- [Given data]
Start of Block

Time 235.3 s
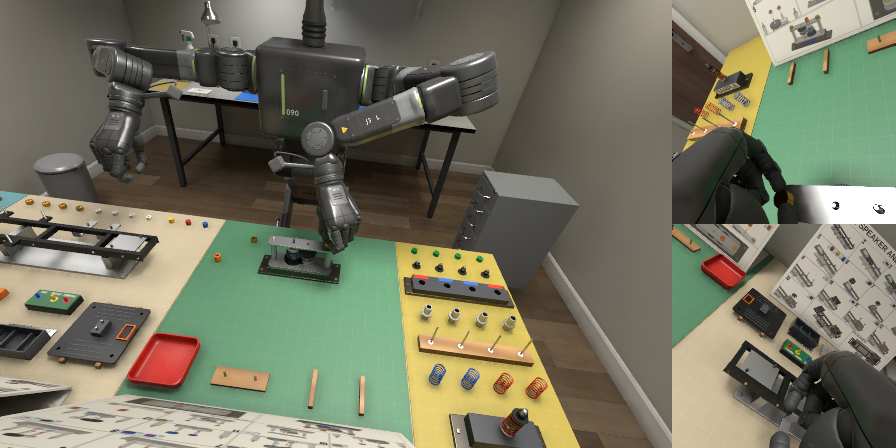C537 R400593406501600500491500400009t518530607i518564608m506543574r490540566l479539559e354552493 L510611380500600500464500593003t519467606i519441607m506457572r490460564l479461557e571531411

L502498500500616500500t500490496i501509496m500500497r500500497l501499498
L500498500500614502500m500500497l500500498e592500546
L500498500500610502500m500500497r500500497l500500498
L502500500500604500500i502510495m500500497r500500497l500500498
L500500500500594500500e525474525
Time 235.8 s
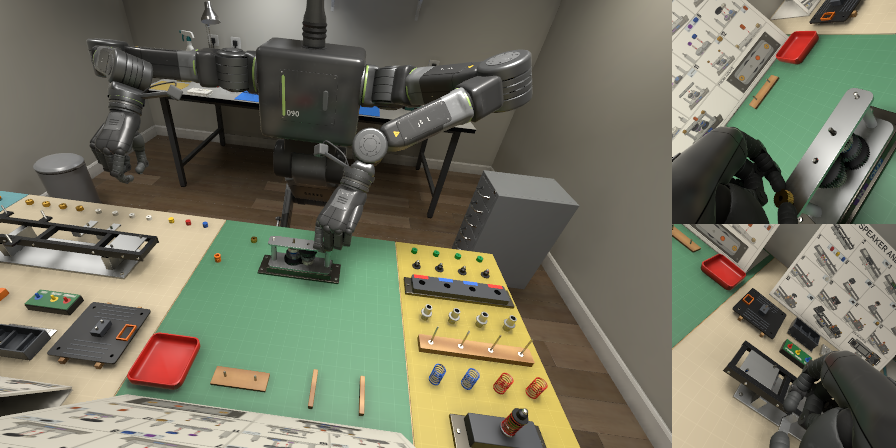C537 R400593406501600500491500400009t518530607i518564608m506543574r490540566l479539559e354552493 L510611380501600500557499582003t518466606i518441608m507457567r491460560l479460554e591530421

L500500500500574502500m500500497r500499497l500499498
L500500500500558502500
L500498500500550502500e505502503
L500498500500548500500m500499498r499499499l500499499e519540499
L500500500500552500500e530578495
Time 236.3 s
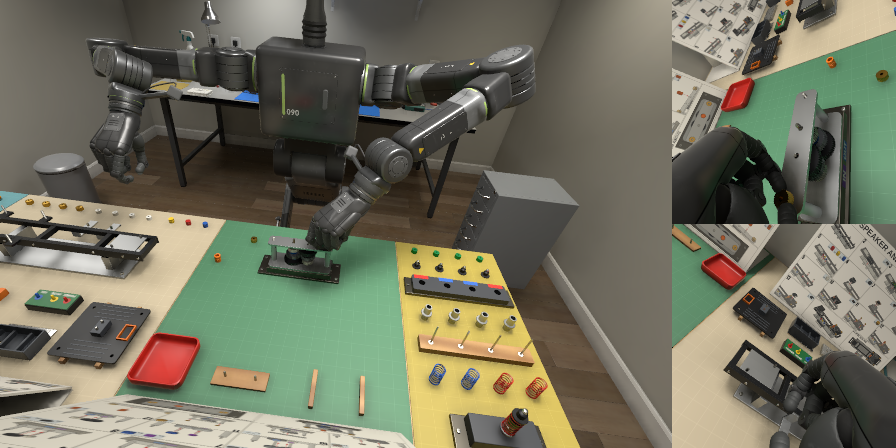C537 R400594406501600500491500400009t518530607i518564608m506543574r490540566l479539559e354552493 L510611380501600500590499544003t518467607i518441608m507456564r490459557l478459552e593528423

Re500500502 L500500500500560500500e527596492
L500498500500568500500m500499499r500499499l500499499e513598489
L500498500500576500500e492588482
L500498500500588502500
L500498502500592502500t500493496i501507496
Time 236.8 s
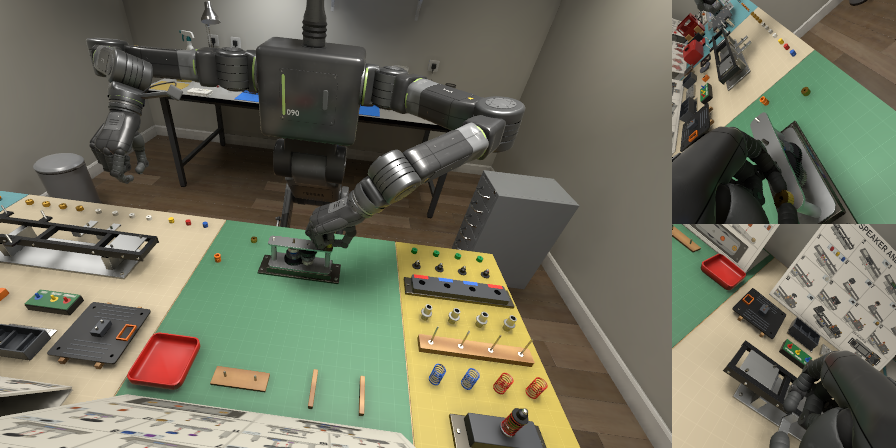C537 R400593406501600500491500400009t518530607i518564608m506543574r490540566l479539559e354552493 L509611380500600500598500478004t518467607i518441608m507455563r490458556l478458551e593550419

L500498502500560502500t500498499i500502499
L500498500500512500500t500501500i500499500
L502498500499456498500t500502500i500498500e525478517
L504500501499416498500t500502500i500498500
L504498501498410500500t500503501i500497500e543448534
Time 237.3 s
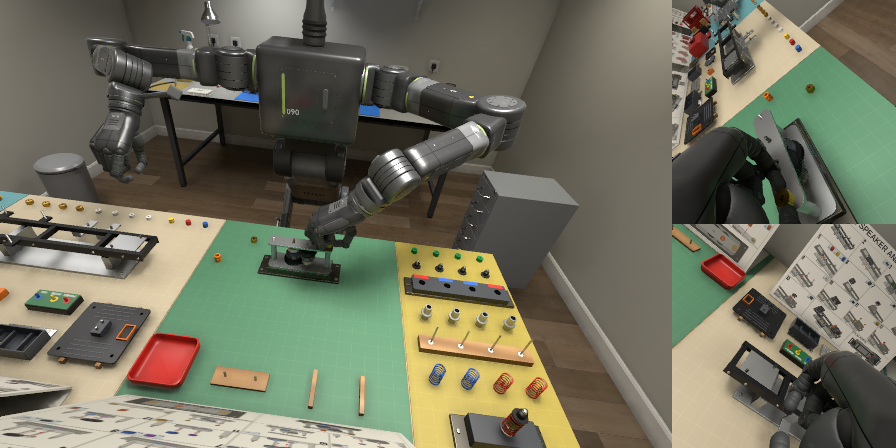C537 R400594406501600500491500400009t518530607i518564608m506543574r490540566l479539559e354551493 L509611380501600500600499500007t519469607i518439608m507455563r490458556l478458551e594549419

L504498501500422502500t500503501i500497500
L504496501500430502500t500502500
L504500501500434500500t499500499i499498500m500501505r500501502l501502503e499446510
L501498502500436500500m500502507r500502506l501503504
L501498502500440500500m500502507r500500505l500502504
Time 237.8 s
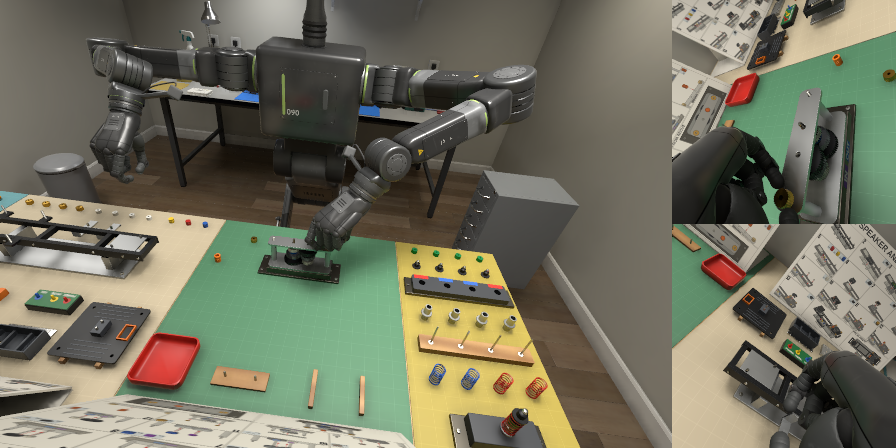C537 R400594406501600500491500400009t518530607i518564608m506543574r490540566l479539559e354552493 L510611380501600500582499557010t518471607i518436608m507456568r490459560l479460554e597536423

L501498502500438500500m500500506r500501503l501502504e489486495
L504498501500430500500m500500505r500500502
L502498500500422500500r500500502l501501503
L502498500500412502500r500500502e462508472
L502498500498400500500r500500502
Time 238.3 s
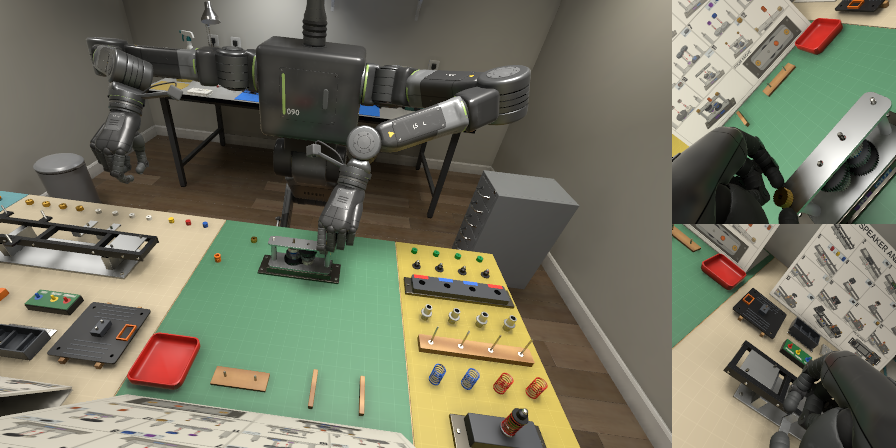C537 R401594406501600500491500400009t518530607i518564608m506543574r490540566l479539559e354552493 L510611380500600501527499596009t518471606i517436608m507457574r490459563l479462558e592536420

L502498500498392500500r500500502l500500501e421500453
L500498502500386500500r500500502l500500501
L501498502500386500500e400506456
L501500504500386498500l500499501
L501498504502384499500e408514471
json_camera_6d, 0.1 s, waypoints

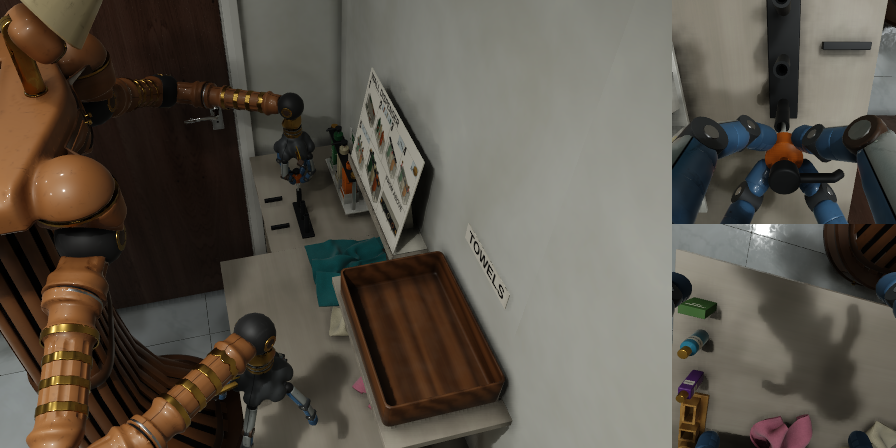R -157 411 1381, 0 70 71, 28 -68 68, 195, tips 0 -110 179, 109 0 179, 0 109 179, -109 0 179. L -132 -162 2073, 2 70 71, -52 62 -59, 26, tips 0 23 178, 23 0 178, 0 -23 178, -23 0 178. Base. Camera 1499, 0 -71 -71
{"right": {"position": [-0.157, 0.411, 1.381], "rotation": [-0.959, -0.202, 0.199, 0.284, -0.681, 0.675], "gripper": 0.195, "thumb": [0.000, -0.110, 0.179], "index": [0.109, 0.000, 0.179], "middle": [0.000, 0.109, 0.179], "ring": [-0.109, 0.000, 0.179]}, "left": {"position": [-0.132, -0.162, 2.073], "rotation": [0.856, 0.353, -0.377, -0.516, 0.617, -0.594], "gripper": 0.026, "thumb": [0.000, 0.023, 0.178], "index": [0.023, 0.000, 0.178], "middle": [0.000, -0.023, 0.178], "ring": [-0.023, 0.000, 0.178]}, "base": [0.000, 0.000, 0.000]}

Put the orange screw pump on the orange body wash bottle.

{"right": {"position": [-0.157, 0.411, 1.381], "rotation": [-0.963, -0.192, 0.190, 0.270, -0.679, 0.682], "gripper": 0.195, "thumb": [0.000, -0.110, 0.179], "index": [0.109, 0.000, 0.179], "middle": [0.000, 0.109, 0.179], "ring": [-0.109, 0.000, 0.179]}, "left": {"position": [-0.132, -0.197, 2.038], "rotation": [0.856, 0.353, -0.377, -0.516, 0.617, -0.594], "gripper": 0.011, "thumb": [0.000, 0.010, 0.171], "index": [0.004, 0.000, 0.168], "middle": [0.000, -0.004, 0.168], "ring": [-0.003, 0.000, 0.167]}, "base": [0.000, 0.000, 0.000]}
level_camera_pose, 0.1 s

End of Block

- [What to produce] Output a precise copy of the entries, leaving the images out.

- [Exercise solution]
Time 235.3 s
C537 R400593406501600500491500400009t518530607i518564608m506543574r490540566l479539559e354552493 L510611380500600500464500593003t519467606i519441607m506457572r490460564l479461557e571531411

L502498500500616500500t500490496i501509496m500500497r500500497l501499498
L500498500500614502500m500500497l500500498e592500546
L500498500500610502500m500500497r500500497l500500498
L502500500500604500500i502510495m500500497r500500497l500500498
L500500500500594500500e525474525
Time 235.8 s
C537 R400593406501600500491500400009t518530607i518564608m506543574r490540566l479539559e354552493 L510611380501600500557499582003t518466606i518441608m507457567r491460560l479460554e591530421

L500500500500574502500m500500497r500499497l500499498
L500500500500558502500
L500498500500550502500e505502503
L500498500500548500500m500499498r499499499l500499499e519540499
L500500500500552500500e530578495
Time 236.3 s
C537 R400594406501600500491500400009t518530607i518564608m506543574r490540566l479539559e354552493 L510611380501600500590499544003t518467607i518441608m507456564r490459557l478459552e593528423

Re500500502 L500500500500560500500e527596492
L500498500500568500500m500499499r500499499l500499499e513598489
L500498500500576500500e492588482
L500498500500588502500
L500498502500592502500t500493496i501507496
Time 236.8 s
C537 R400593406501600500491500400009t518530607i518564608m506543574r490540566l479539559e354552493 L509611380500600500598500478004t518467607i518441608m507455563r490458556l478458551e593550419

L500498502500560502500t500498499i500502499
L500498500500512500500t500501500i500499500
L502498500499456498500t500502500i500498500e525478517
L504500501499416498500t500502500i500498500
L504498501498410500500t500503501i500497500e543448534
Time 237.3 s
C537 R400594406501600500491500400009t518530607i518564608m506543574r490540566l479539559e354551493 L509611380501600500600499500007t519469607i518439608m507455563r490458556l478458551e594549419

L504498501500422502500t500503501i500497500
L504496501500430502500t500502500
L504500501500434500500t499500499i499498500m500501505r500501502l501502503e499446510
L501498502500436500500m500502507r500502506l501503504
L501498502500440500500m500502507r500500505l500502504
Time 237.8 s
C537 R400594406501600500491500400009t518530607i518564608m506543574r490540566l479539559e354552493 L510611380501600500582499557010t518471607i518436608m507456568r490459560l479460554e597536423

L501498502500438500500m500500506r500501503l501502504e489486495
L504498501500430500500m500500505r500500502
L502498500500422500500r500500502l501501503
L502498500500412502500r500500502e462508472
L502498500498400500500r500500502
Time 238.3 s
C537 R401594406501600500491500400009t518530607i518564608m506543574r490540566l479539559e354552493 L510611380500600501527499596009t518471606i517436608m507457574r490459563l479462558e592536420

L502498500498392500500r500500502l500500501e421500453
L500498502500386500500r500500502l500500501
L501498502500386500500e400506456
L501500504500386498500l500499501
L501498504502384499500e408514471
json_camera_6d, 0.1 s, waypoints

R -157 411 1381, 0 70 71, 28 -68 68, 195, tips 0 -110 179, 109 0 179, 0 109 179, -109 0 179. L -132 -162 2073, 2 70 71, -52 62 -59, 26, tips 0 23 178, 23 0 178, 0 -23 178, -23 0 178. Base. Camera 1499, 0 -71 -71
{"right": {"position": [-0.157, 0.411, 1.381], "rotation": [-0.959, -0.202, 0.199, 0.284, -0.681, 0.675], "gripper": 0.195, "thumb": [0.000, -0.110, 0.179], "index": [0.109, 0.000, 0.179], "middle": [0.000, 0.109, 0.179], "ring": [-0.109, 0.000, 0.179]}, "left": {"position": [-0.132, -0.162, 2.073], "rotation": [0.856, 0.353, -0.377, -0.516, 0.617, -0.594], "gripper": 0.026, "thumb": [0.000, 0.023, 0.178], "index": [0.023, 0.000, 0.178], "middle": [0.000, -0.023, 0.178], "ring": [-0.023, 0.000, 0.178]}, "base": [0.000, 0.000, 0.000]}

Put the orange screw pump on the orange body wash bottle.

{"right": {"position": [-0.157, 0.411, 1.381], "rotation": [-0.963, -0.192, 0.190, 0.270, -0.679, 0.682], "gripper": 0.195, "thumb": [0.000, -0.110, 0.179], "index": [0.109, 0.000, 0.179], "middle": [0.000, 0.109, 0.179], "ring": [-0.109, 0.000, 0.179]}, "left": {"position": [-0.132, -0.197, 2.038], "rotation": [0.856, 0.353, -0.377, -0.516, 0.617, -0.594], "gripper": 0.011, "thumb": [0.000, 0.010, 0.171], "index": [0.004, 0.000, 0.168], "middle": [0.000, -0.004, 0.168], "ring": [-0.003, 0.000, 0.167]}, "base": [0.000, 0.000, 0.000]}
level_camera_pose, 0.1 s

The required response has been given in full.